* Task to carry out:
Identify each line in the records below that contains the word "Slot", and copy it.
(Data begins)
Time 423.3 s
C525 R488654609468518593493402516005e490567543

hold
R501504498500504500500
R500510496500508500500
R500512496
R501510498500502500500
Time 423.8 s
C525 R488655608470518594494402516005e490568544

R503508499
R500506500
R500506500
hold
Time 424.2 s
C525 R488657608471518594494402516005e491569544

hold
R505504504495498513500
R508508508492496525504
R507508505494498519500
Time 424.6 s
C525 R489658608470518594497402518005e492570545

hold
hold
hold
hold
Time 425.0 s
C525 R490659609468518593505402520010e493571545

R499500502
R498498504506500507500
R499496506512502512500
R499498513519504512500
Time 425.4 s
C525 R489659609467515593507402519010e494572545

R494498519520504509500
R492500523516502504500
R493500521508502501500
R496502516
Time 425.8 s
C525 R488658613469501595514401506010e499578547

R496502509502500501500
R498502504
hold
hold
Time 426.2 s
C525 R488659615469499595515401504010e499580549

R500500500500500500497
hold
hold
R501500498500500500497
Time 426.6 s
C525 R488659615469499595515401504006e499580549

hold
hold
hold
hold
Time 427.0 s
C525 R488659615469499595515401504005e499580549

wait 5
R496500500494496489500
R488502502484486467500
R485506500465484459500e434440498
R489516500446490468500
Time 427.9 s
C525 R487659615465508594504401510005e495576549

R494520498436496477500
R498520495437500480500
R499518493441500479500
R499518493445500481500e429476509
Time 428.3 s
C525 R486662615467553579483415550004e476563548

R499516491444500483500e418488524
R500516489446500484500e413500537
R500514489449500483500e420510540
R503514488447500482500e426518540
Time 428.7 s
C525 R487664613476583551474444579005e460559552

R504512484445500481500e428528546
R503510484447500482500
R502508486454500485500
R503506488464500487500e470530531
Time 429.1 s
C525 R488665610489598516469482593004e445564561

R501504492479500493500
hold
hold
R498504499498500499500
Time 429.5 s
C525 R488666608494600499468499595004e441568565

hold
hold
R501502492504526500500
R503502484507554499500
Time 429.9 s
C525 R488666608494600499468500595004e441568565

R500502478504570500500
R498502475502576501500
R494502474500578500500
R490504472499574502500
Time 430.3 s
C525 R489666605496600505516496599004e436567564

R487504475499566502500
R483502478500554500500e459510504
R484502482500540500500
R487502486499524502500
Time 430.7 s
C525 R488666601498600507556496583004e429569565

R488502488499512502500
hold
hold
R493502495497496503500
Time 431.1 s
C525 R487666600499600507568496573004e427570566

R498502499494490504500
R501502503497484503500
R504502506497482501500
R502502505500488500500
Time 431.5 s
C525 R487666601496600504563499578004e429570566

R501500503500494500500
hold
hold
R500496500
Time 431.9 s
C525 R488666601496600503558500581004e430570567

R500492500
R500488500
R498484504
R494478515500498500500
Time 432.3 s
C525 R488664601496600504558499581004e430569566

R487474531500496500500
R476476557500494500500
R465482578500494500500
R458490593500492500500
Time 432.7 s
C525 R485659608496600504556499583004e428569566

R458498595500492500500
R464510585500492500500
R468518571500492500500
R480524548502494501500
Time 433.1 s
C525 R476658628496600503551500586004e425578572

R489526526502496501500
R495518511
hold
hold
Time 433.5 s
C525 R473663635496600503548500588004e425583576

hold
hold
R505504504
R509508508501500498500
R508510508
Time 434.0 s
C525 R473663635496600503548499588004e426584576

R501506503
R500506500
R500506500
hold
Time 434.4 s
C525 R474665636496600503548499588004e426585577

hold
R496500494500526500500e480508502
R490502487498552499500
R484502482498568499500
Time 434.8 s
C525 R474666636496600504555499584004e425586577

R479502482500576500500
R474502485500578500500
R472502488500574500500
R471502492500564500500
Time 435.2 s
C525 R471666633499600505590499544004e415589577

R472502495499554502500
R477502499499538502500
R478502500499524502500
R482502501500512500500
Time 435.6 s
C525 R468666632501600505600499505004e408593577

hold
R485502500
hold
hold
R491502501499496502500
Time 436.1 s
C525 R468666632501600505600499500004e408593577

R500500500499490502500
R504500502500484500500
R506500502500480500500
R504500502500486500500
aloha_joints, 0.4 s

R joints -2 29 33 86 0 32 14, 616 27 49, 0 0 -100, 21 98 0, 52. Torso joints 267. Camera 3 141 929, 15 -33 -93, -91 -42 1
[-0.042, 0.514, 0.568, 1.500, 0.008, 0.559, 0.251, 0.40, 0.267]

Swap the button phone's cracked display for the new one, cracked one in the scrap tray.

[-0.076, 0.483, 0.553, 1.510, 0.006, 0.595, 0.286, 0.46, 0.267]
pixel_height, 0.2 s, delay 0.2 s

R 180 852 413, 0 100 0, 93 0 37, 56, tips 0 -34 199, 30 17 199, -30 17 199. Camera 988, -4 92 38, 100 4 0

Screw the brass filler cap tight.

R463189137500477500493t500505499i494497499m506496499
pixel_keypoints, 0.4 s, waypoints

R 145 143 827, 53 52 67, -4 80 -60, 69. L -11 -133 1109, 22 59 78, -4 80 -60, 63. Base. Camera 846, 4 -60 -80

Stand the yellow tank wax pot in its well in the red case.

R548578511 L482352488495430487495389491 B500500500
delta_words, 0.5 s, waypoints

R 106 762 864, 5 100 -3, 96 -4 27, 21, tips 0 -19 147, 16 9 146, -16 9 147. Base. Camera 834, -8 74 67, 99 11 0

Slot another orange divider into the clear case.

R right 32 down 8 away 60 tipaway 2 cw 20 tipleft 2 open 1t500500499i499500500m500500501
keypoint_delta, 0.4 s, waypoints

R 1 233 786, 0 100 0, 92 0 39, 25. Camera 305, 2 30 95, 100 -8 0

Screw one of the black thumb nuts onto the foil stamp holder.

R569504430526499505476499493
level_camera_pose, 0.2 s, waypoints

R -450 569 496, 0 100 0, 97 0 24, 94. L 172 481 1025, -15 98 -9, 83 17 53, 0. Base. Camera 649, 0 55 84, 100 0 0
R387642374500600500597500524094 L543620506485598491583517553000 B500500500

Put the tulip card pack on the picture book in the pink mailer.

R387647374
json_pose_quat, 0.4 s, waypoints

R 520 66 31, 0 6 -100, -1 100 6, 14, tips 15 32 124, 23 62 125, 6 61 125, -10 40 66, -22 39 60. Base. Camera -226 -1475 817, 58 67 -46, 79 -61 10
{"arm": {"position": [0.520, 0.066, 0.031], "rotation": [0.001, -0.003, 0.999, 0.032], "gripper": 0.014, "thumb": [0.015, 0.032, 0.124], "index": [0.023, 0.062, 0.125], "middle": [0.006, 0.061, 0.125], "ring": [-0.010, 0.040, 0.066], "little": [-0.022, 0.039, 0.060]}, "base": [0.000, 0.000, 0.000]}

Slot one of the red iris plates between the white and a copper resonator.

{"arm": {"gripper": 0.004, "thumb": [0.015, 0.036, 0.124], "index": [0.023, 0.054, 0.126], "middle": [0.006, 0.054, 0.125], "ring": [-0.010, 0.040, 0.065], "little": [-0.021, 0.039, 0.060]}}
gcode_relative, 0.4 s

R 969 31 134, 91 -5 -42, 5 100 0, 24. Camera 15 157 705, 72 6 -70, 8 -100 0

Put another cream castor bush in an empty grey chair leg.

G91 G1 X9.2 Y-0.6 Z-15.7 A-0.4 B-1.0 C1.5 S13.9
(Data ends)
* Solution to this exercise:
Slot another orange divider into the clear case.
Slot one of the red iris plates between the white and a copper resonator.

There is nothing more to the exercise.